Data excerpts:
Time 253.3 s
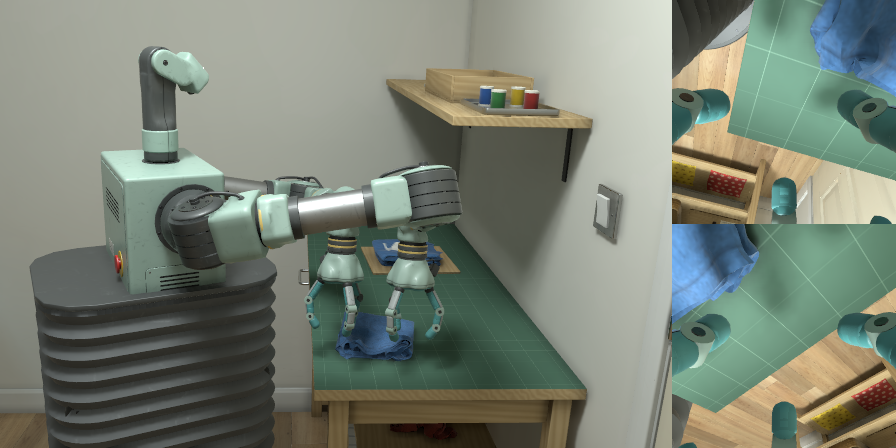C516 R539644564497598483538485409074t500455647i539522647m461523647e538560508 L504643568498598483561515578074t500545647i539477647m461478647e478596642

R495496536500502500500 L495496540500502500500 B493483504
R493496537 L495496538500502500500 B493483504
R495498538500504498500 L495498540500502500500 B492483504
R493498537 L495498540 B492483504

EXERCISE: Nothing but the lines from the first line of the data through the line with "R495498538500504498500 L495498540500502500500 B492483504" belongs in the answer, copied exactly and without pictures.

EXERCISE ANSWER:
Time 253.3 s
C516 R539644564497598483538485409074t500455647i539522647m461523647e538560508 L504643568498598483561515578074t500545647i539477647m461478647e478596642

R495496536500502500500 L495496540500502500500 B493483504
R493496537 L495496538500502500500 B493483504
R495498538500504498500 L495498540500502500500 B492483504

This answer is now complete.